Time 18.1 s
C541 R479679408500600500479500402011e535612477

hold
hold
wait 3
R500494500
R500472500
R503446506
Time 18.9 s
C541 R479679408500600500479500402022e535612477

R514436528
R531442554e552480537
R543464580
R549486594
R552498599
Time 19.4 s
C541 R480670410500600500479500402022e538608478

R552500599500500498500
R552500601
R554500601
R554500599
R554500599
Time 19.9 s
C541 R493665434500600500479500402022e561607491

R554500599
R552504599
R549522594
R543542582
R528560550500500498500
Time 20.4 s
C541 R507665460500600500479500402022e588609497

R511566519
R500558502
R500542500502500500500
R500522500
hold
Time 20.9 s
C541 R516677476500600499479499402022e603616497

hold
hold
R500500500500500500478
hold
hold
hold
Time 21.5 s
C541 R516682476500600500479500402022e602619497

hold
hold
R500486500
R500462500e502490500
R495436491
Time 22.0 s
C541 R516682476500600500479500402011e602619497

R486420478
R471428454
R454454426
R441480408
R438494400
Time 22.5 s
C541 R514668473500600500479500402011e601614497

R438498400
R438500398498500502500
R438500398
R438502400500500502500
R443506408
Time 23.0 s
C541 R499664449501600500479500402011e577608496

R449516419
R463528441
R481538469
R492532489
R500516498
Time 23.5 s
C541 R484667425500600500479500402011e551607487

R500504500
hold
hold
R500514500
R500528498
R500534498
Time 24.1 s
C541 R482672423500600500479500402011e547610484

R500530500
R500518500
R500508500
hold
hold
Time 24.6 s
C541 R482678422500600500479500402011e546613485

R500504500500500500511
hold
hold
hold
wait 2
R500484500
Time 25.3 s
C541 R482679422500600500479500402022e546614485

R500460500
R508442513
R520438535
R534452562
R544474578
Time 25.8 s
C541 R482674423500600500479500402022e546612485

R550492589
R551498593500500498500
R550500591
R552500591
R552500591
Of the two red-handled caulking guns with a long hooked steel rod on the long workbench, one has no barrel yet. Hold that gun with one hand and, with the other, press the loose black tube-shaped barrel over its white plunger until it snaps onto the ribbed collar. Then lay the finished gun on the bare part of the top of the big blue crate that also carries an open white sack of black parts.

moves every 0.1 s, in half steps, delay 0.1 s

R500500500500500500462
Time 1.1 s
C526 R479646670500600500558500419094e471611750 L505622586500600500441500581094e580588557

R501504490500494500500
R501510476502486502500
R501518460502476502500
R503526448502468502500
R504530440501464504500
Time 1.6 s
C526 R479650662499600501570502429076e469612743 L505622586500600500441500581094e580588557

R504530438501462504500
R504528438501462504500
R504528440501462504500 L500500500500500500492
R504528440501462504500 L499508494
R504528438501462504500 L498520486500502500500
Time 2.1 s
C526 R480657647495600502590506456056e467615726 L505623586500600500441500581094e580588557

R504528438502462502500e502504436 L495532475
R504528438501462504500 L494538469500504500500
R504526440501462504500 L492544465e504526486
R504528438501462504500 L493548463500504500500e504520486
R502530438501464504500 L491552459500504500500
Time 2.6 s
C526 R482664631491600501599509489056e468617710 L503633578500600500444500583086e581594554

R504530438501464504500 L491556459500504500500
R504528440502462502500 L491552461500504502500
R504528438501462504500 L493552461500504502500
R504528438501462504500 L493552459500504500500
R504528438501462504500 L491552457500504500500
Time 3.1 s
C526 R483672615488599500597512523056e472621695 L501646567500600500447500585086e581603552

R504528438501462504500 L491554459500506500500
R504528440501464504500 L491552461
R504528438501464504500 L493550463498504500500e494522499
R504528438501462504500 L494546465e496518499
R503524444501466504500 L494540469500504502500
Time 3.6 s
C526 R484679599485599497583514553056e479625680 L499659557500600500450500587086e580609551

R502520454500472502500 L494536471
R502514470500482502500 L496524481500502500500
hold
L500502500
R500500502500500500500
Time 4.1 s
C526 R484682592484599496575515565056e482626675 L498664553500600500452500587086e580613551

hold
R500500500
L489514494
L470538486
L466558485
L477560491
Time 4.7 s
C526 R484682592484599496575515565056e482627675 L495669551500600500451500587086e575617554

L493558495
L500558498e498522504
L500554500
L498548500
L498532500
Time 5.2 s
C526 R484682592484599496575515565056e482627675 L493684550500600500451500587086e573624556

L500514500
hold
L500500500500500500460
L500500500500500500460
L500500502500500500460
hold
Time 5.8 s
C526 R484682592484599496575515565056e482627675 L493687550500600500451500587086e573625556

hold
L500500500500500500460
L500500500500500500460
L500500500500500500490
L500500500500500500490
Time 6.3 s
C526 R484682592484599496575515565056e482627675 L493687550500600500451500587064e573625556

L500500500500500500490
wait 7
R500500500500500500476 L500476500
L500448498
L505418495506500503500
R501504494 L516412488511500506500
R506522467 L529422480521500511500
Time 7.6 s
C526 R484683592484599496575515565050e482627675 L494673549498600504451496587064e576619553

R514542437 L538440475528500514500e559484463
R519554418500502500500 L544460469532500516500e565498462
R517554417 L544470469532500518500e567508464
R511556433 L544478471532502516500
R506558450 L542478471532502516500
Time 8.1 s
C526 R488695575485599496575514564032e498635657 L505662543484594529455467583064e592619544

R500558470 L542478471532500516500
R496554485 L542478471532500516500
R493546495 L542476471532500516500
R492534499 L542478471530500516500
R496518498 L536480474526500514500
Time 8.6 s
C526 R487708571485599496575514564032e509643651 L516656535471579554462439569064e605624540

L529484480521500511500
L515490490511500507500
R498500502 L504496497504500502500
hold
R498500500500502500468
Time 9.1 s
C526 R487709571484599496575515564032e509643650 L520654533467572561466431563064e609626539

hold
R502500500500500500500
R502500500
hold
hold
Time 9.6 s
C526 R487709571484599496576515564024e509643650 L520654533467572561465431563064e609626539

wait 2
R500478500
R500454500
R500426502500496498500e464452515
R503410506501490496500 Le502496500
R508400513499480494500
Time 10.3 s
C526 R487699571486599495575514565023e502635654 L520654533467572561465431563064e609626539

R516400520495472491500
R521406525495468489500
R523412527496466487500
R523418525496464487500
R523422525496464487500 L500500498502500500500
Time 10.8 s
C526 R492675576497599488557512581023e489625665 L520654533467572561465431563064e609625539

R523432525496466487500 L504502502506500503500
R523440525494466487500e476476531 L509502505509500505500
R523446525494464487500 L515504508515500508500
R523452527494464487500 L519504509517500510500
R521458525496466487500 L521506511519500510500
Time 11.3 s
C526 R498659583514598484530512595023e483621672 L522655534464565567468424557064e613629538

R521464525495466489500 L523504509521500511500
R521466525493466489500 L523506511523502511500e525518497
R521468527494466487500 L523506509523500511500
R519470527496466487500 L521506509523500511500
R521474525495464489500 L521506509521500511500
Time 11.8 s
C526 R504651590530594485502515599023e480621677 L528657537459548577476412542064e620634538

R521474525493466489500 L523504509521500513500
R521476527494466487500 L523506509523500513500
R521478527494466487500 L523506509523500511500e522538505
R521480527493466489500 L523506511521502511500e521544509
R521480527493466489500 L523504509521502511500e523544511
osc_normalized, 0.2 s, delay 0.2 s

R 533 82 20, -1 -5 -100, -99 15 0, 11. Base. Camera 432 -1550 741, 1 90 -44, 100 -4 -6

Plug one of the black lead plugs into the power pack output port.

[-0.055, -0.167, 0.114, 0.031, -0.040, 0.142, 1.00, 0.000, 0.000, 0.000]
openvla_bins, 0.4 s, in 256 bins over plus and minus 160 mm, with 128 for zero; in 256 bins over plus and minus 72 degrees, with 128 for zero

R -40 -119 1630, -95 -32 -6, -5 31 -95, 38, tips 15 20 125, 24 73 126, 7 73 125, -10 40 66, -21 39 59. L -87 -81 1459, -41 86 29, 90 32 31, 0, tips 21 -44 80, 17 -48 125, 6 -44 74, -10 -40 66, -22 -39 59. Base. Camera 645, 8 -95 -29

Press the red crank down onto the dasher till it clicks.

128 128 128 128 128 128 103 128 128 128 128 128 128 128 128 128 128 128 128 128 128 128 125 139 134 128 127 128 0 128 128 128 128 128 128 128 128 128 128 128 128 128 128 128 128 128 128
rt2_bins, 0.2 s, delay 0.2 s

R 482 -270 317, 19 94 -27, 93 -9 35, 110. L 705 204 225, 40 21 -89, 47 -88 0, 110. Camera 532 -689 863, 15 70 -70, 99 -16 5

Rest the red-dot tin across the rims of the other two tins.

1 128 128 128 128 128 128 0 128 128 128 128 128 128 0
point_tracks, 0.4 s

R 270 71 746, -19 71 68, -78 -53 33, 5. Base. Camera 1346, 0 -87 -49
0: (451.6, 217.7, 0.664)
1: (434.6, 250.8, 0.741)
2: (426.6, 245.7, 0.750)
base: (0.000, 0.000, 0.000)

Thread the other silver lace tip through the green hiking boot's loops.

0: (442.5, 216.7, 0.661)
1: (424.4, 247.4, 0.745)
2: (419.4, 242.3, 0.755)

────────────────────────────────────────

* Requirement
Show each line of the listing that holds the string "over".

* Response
Of the two red-handled caulking guns with a long hooked steel rod on the long workbench, one has no barrel yet. Hold that gun with one hand and, with the other, press the loose black tube-shaped barrel over its white plunger until it snaps onto the ribbed collar. Then lay the finished gun on the bare part of the top of the big blue crate that also carries an open white sack of black parts.
openvla_bins, 0.4 s, in 256 bins over plus and minus 160 mm, with 128 for zero; in 256 bins over plus and minus 72 degrees, with 128 for zero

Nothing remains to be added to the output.